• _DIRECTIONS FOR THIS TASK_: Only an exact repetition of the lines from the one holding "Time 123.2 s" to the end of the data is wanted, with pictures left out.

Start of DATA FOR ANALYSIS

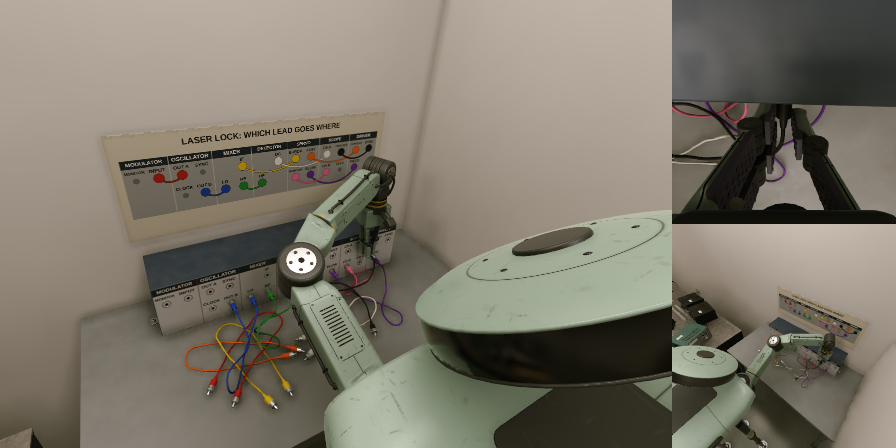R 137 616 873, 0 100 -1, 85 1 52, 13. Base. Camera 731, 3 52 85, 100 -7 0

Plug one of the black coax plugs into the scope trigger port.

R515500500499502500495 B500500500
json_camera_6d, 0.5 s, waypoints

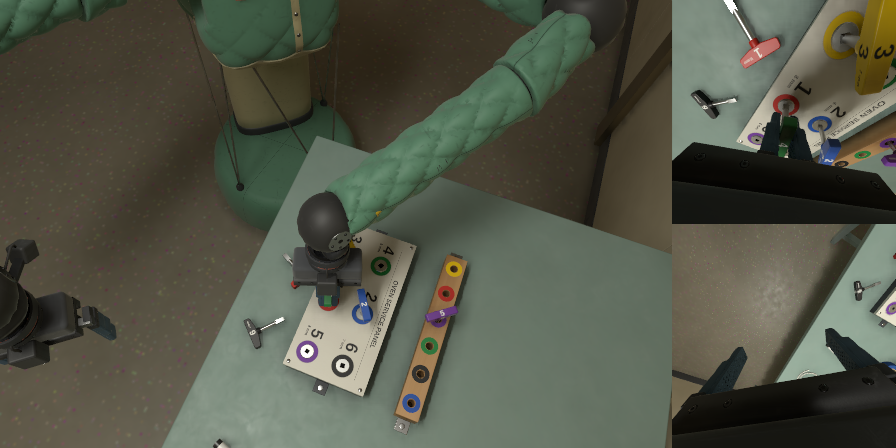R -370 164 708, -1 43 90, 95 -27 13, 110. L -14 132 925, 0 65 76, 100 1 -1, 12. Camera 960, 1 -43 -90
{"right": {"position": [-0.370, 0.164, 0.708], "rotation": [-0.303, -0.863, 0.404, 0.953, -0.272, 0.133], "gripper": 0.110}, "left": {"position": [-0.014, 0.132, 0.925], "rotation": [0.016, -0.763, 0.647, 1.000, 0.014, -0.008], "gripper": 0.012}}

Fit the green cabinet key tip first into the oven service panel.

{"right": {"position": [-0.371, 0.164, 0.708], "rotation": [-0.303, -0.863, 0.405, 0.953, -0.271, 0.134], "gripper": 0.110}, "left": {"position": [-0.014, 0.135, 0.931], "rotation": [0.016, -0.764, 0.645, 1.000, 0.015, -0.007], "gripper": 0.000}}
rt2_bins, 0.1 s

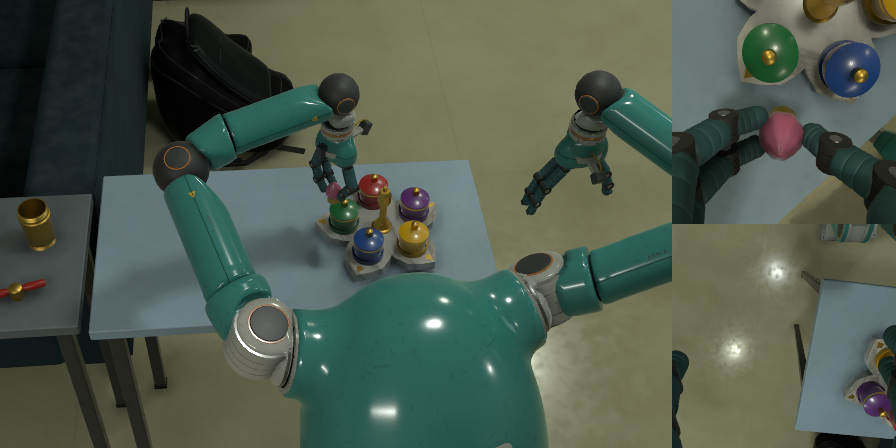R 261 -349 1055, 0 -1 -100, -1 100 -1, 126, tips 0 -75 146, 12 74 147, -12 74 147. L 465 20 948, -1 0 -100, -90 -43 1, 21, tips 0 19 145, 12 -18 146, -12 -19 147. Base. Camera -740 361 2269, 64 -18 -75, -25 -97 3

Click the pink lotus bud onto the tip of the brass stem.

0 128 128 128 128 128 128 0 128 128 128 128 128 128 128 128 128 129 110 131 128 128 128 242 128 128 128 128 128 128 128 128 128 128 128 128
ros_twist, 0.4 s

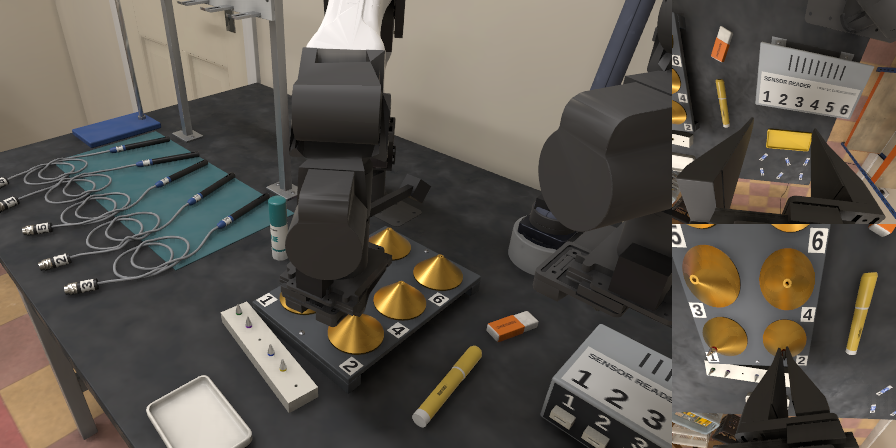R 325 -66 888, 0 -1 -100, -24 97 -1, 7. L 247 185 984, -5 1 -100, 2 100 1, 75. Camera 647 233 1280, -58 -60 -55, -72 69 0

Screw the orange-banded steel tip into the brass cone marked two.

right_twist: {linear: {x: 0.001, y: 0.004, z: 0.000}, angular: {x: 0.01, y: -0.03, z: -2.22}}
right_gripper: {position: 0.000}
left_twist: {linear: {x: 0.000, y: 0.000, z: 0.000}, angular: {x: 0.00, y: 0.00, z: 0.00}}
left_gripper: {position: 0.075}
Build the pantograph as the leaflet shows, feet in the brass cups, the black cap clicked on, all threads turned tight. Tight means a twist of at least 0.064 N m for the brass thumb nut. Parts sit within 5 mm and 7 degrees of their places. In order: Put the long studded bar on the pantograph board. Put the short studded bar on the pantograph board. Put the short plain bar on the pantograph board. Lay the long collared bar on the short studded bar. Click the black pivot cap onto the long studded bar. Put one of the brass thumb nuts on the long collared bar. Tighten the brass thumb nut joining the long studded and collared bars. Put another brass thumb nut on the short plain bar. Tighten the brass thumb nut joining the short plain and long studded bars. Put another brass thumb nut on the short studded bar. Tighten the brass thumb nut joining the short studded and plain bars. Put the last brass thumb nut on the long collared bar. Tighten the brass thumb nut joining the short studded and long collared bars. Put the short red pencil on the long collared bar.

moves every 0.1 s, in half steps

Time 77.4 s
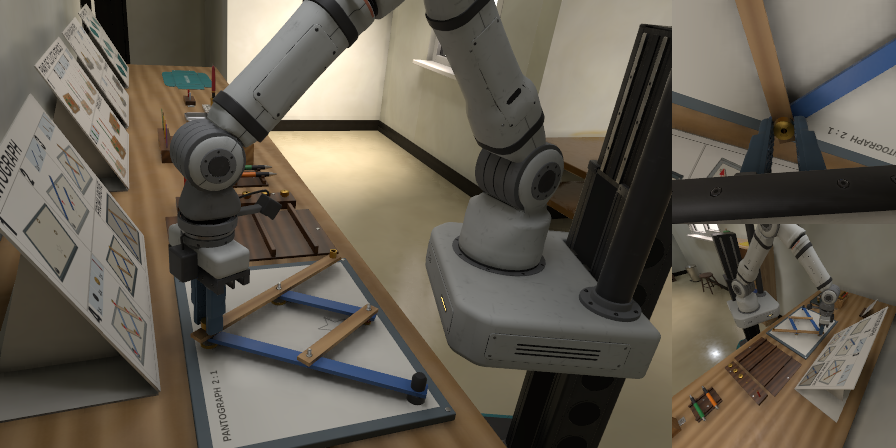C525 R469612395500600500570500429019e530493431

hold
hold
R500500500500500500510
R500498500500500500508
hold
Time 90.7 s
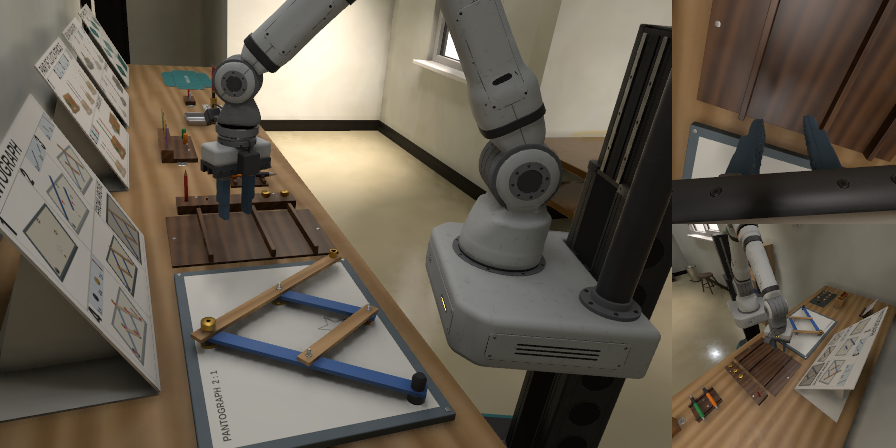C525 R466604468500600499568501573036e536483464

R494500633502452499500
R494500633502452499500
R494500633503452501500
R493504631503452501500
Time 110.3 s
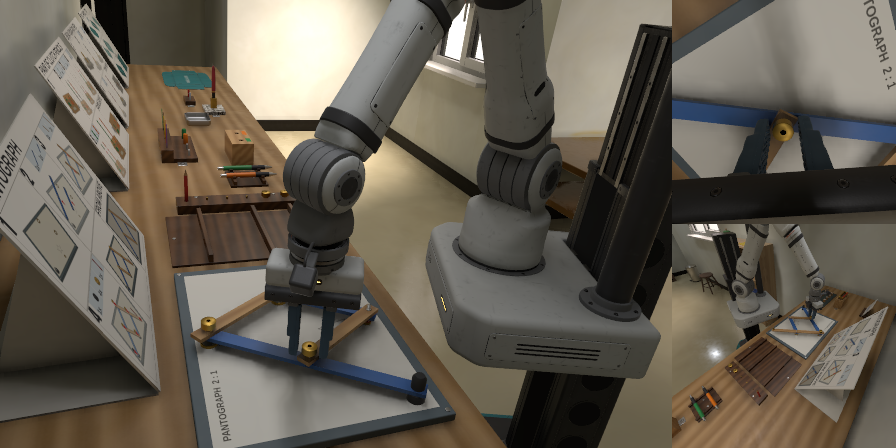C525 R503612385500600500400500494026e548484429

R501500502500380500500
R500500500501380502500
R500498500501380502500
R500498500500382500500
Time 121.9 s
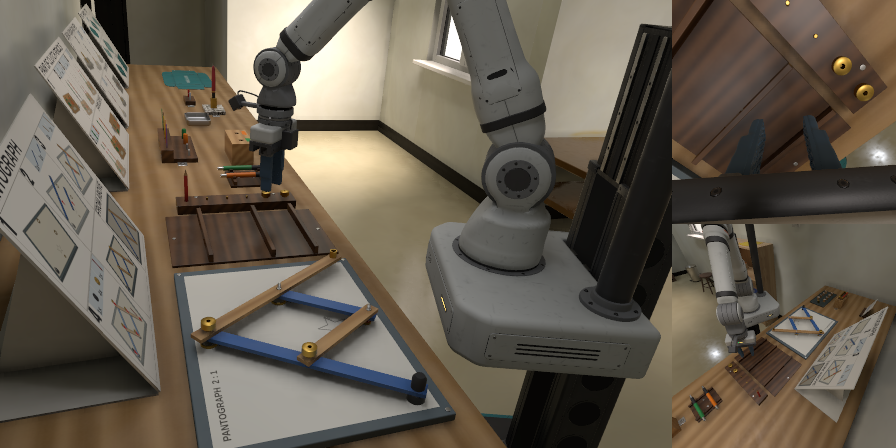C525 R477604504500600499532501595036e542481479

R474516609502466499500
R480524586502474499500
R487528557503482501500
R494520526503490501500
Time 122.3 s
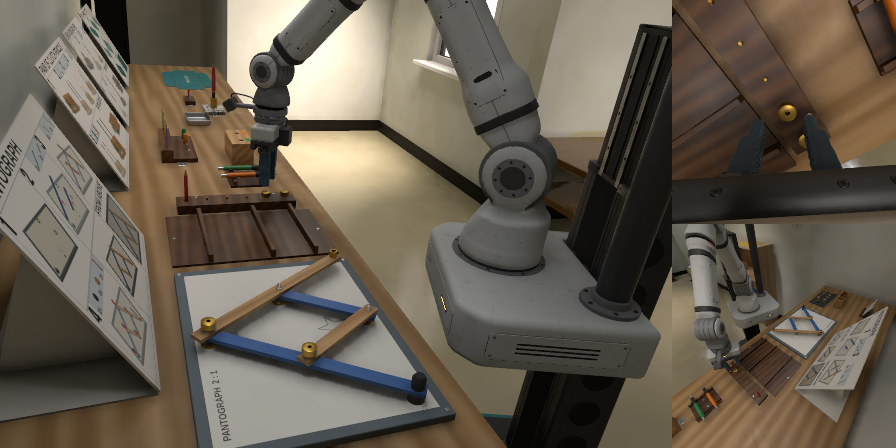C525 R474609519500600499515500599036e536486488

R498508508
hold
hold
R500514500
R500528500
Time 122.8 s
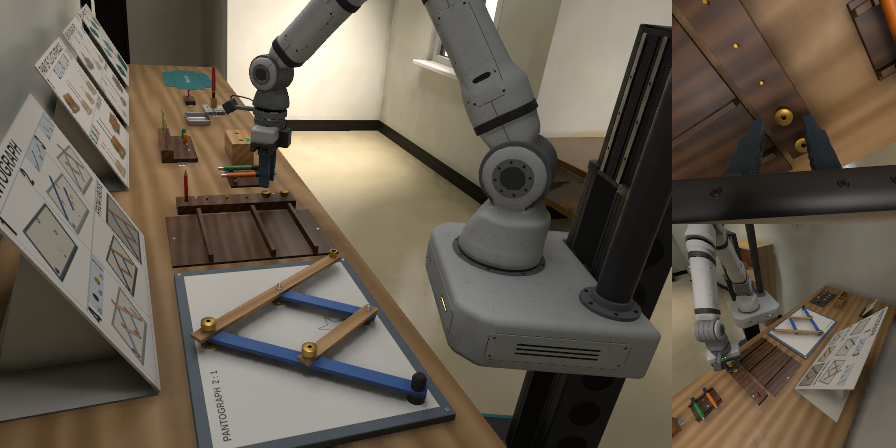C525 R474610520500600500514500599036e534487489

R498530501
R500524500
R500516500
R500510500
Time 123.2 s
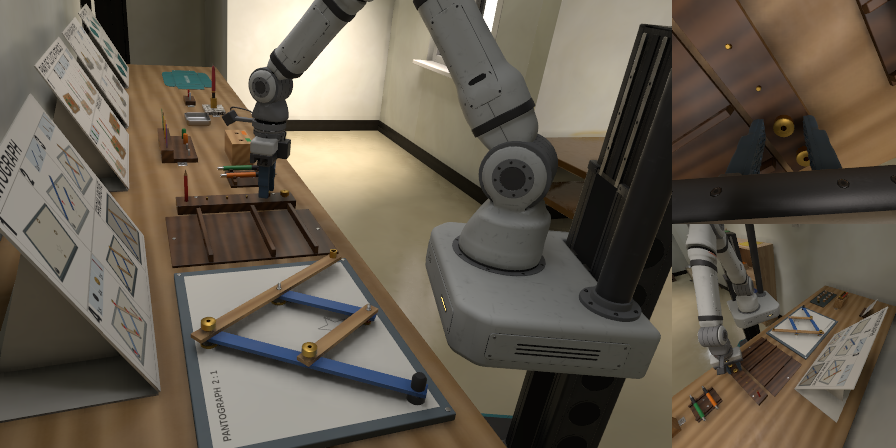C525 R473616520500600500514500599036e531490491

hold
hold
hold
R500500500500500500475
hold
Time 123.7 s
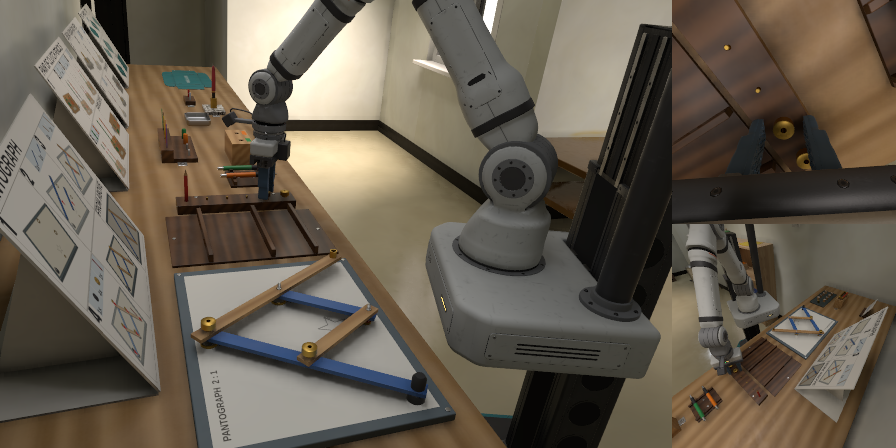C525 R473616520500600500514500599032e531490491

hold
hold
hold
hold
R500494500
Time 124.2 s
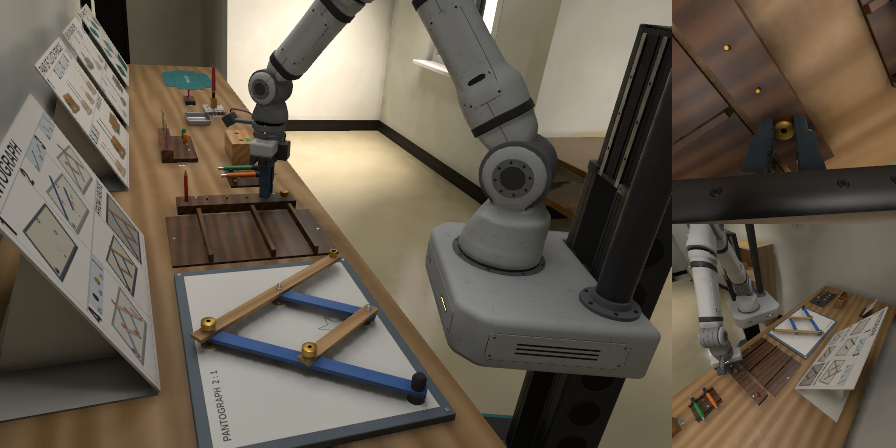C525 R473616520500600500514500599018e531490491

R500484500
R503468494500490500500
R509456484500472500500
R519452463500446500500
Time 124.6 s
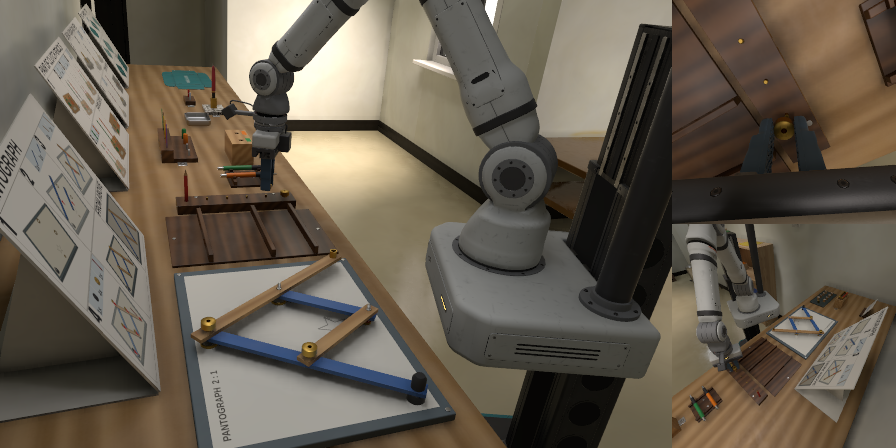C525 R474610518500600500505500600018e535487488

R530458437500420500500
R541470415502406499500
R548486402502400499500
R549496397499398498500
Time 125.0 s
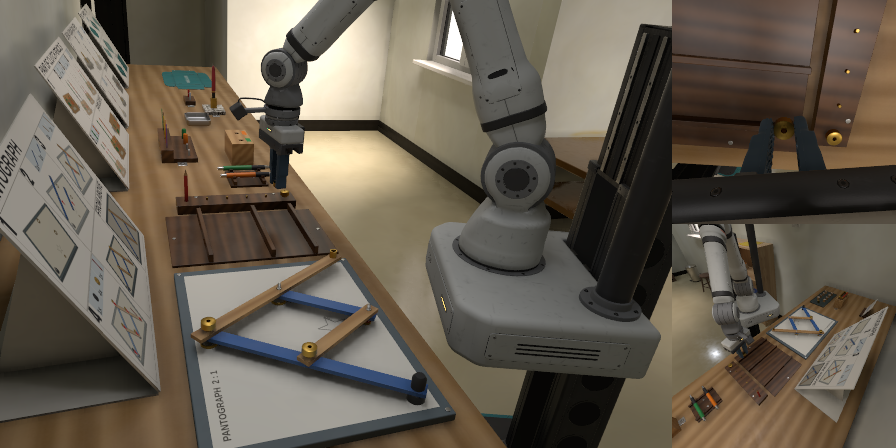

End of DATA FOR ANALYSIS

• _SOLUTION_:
Time 123.2 s
C525 R473616520500600500514500599036e531490491

hold
hold
hold
R500500500500500500475
hold
Time 123.7 s
C525 R473616520500600500514500599032e531490491

hold
hold
hold
hold
R500494500
Time 124.2 s
C525 R473616520500600500514500599018e531490491

R500484500
R503468494500490500500
R509456484500472500500
R519452463500446500500
Time 124.6 s
C525 R474610518500600500505500600018e535487488

R530458437500420500500
R541470415502406499500
R548486402502400499500
R549496397499398498500
Time 125.0 s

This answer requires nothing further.